Você se refere ao ensaio seminal de Benjamin sobre a reprodutibilidade técnica que, na modernidade, rouba a aura de uma obra artística. Permita-se evocar uma belíssima metáfora que o autor nos apresenta no mesmo texto. Para ele, o pintor estaria para um curandeiro assim como um cineasta estaria para um médico. Enquanto o curandeiro trata o enfermo com o poder de seu toque, na superfície da carne, o médico opera seu paciente nas entranhas, abrindo-lhe o corpo e examinando, tocando e escrutinando as vísceras. O pintor, segundo esta analogia, apenas observa o mundo e sua representação é um toque tímido, impressionista – na má acepção do termo – superficial. Já o cineasta, este sim manipula a película, corta, cola, rearranja o material diante de si e, com as facilidades da tecnologia, reconfigura o real que a lente da câmera testemunha. Digo que Derek Jarman foi um exímio médico cirurgião para o cinema, pois em seus filmes mais experimentais, ele operava fisicamente na película para desfigurar a imagem em seu limite em prol de uma obra final que seja quase metacinematográfica. Glitterbug, sua obra póstuma, de 1994, é uma coletânea de pequenos registros caseiros que passaram por experimentos físicos, apagando o sentido narrativo e expelindo a materialidade do cinema, aquilo que está antes de qualquer empreitada lógica, linear, num filme.

3. Em Kant, o sublime tem o objetivo de apequenar a experiência humana diante do incomensurável. Por outro lado você nos trás o conceito de pitoresco em Jarman. Ele considera que o pitoresco tem proeminência diante do sublime? Porquê?

Não vejo desta forma. No segmento “Journey to Avebury”, em Glitterbug, o cineasta nos confronta com a inquietação de uma natureza vasta e implacável. Os descampados do interior inglês sobressaltam-se ante o espectador, fazendo-o se curvar diante da impotência crônica face ao insólito, ao monstro natural. No entanto, este arrebatamento é encapsulado pela lente de Jarman e, posso ousar, domesticado. Fenomenologicamente, podemos enxergar isto como uma corporeidade explicitada do quiasma que existe nas relações do ser com seu meio. Sendo assim, não há mais uma natureza avassaladora a nos ameaçar. É como se o filme negasse a fragilidade do corpo em favor da superioridade da percepção uma vez que o indivíduo se coloca de forma implicada ao seu meio. Sem dúvida, Merleau-Ponty se deleitaria com essas imagens produzidas por Derek Jarman.

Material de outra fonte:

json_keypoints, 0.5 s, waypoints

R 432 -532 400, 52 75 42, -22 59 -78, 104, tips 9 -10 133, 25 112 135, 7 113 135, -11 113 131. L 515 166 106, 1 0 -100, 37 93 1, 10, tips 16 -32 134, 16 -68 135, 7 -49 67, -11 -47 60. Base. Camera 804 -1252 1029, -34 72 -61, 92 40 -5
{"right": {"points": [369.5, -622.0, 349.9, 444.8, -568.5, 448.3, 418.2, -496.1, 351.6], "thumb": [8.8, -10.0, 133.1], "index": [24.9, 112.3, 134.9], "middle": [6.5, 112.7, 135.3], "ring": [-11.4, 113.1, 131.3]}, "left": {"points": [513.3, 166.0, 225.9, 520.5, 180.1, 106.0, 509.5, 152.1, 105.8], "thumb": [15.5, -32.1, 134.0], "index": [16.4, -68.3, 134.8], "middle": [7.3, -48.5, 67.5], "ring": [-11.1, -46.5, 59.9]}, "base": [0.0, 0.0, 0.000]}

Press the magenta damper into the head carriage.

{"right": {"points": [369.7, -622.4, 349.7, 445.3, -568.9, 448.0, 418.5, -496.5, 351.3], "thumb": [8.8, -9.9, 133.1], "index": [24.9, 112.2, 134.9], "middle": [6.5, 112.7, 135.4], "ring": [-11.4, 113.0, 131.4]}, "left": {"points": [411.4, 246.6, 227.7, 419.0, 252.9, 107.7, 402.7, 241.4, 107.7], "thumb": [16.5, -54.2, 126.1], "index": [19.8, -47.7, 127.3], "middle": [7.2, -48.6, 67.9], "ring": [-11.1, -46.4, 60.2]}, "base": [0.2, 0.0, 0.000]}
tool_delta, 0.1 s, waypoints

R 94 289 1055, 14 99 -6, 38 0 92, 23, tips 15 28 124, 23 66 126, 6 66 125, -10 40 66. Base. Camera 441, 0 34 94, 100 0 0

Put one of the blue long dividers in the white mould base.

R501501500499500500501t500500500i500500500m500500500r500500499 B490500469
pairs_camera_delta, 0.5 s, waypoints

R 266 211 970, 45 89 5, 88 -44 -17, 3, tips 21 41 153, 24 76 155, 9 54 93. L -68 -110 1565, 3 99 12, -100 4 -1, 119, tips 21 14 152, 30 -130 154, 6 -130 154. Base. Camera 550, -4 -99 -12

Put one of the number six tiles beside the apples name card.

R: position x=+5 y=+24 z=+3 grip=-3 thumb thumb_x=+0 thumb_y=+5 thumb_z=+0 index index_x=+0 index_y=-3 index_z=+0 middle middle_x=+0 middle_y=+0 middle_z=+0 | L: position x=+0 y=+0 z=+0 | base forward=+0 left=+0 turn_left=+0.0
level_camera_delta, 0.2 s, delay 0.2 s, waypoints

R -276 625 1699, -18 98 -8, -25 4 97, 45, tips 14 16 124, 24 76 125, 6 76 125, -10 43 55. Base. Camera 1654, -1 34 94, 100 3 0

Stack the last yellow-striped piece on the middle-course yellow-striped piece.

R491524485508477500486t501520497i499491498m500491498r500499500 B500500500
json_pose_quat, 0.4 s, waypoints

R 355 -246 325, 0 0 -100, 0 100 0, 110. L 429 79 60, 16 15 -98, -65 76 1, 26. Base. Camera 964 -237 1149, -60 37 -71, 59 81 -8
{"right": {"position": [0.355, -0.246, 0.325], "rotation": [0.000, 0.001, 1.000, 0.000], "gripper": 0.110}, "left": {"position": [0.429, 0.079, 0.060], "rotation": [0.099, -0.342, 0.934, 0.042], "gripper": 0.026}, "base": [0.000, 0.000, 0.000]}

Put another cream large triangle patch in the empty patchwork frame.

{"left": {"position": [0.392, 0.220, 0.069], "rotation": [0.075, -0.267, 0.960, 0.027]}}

Donny Correia é mestre e doutor em Estética e História da Arte pela USP. É crítico de cinema e pesquisa as relações dele como a evolução das vanguardas históricas na arte. Também é escritor e poeta, tendo publicado, entre outros, Corpocárcere (2013) e Zero nas veias (2015). Em 2013, tornou-se o primeiro brasileiro a ter um poema selecionado pela NASA para ser enviado a Marte à bordo da sonda MAVEN. Publica ensaios e resenhas em periódicos como O Estado de S. PauloFolha de S.Paulo Psicologia em foco (PUC-PR). Também atua como professor de História e Linguagem do Cinema em instituições diversas como FMU, Academia Internacional de Cinema e Sesc. Sua obra mais recente é uma compilação das críticas cinematográficas do poeta modernista Guilherme de Almeida, publicado em 2016 pela editora Unesp: Cinematographos de Guilherme de Almeida - antologia da crítica cinematográfica.